Mal chegou à Transitar, gestão Zorek é questionada por nomeações de esposa e primo de Leonaldo Paranhos para a JARI, junta que julga recursos de multas de trânsito

Mal chegou à Transitar, gestão Zorek é questionada por nomeações de esposa e primo de Leonaldo Paranhos para a JARI, junta que julga recursos de multas de trânsito
Publicado em 10/07/2026 às 17:57

Fabiola Anselmo Paranhos da Silva e Gerson Paranhos de Oliveira, que já ocupam cargos na Celepar e na Cohapar, aparecem como titulares em junta que julga recursos de multas; autarquia não respondeu aos questionamentos da reportagem por dois dias seguidos

Cascavel (PR) — Poucas semanas depois de Edson Zorek assumir a presidência da Transitar (Autarquia Municipal de Mobilidade, Trânsito e Cidadania de Cascavel), dois nomes ligados diretamente à família do ex-prefeito Leonaldo Paranhos passaram a figurar na lista de membros titulares da JARI — a Junta Administrativa de Recursos de Infrações, órgão colegiado responsável por julgar, em primeira instância, os recursos de motoristas multados ou punidos por órgãos de trânsito.

Trata-se de Fabiola Anselmo Paranhos da Silva, esposa de Leonaldo Paranhos, e de Gerson Paranhos de Oliveira, primo do ex-prefeito. Ambos aparecem na relação oficial de titulares publicada no site do Detran-PR, indicados na categoria “entidade ligada à área de trânsito”.

A coincidência de sobrenomes não é a única questão que chama atenção.
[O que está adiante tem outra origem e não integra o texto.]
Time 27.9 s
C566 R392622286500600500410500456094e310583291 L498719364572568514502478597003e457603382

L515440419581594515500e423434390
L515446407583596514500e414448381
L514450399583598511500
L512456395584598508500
Os dois já ocupam cargos remunerados na administração indireta do Estado do Paraná, conforme registros do Portal da Transparência estadual (Portal PIÁ):

  • Fabiola Anselmo Paranhos da Silva consta como membro do Comitê de Indicação e Avaliação da Celepar (Companhia de Tecnologia da Informação e Comunicação do Paraná), em Curitiba, com vínculo ativo e remuneração bruta de R$ 3.301,97;
  • Gerson Paranhos de Oliveira ocupa o cargo comissionado de Assessor Estratégico Regional III na Cohapar (Companhia de Habitação do Paraná), em Cascavel, com vínculo ativo e remuneração bruta de R$ 11.509,50.

O que é a JARI e por que a composição importa

A JARI é a porta de entrada de qualquer cidadão que queira contestar uma multa de trânsito. Pela legislação, as juntas devem ser compostas, em regra, por um representante do órgão autuador, um representante da comunidade e um integrante com conhecimento na área de trânsito — desenho pensado justamente para garantir julgamentos técnicos e imparciais.
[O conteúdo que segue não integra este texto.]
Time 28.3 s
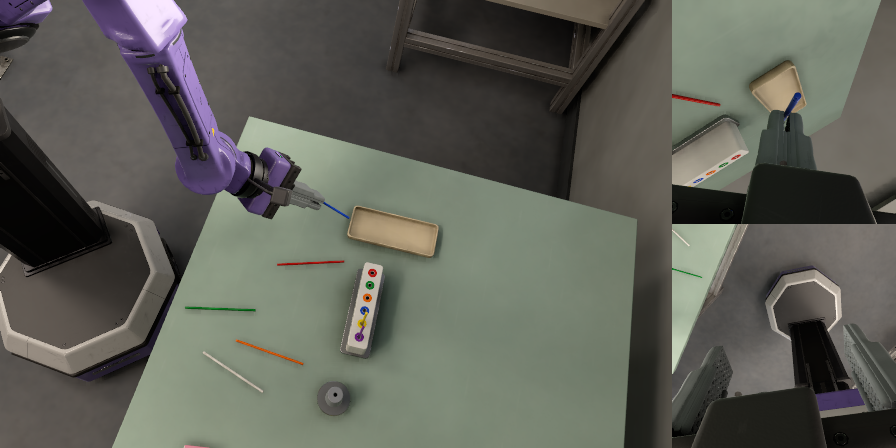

É esse ponto que levanta os principais questionamentos: qual a qualificação técnica em trânsito de Fabiola e Gerson Paranhos para integrarem o colegiado? Quais critérios e avaliações foram adotados para as indicações? Os dois receberão remuneração adicional pela função — o chamado jeton, pago em muitas JARIs por sessão de julgamento — somando-se aos salários que já recebem na Celepar e na Cohapar?
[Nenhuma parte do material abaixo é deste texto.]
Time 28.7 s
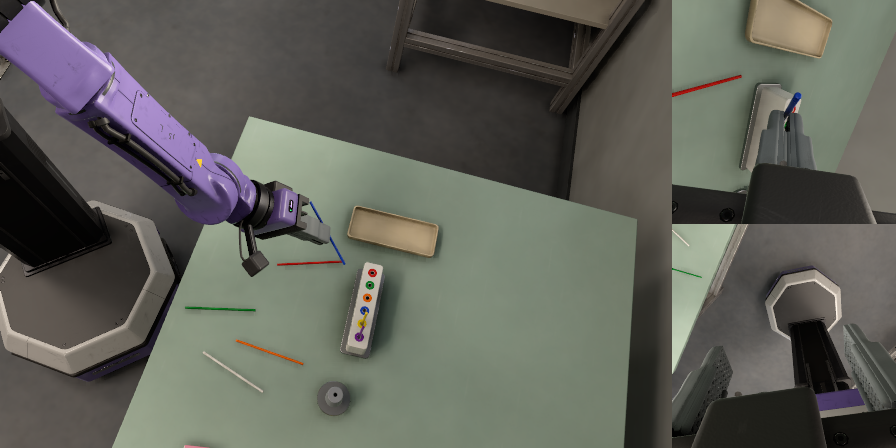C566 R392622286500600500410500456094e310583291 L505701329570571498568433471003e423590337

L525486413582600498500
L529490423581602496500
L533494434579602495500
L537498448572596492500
Até o fechamento desta reportagem, nenhuma dessas perguntas havia sido respondida.

O silêncio da Transitar

A reportagem procurou a assessoria de comunicação (Secom) da Transitar por dois dias consecutivos, com questionamentos formais sobre os critérios das indicações, a qualificação técnica dos nomeados e a existência ou não de remuneração pela participação na JARI. As mensagens foram visualizadas, mas não respondidas.

A ausência de resposta de um órgão público sobre atos que envolvem dinheiro e estrutura públicos contraria o espírito da Lei de Acesso à Informação (Lei nº 12.527/2011), que impõe à administração o dever de transparência ativa. O que explica a omissão? Por que a autarquia, questionada sobre nomeações formalmente publicadas, opta pelo silêncio?

Uma década ao lado de Paranhos

O pano de fundo das indicações é a relação antiga entre o novo presidente da Transitar e a família Paranhos. Edson Zorek, advogado, foi assessor do então deputado estadual Leonaldo Paranhos na Assembleia Legislativa do Paraná entre 2010 e 2016 e, com a chegada de Paranhos à Prefeitura de Cascavel, ocupou postos centrais da máquina municipal: chefiou o Departamento de Compras, foi secretário e acumulou, em diferentes momentos, a Procuradoria-Geral do Município e a Secretaria de Finanças — mantido no cargo de procurador-geral também na gestão do sucessor e aliado de Paranhos, o prefeito Renato Silva.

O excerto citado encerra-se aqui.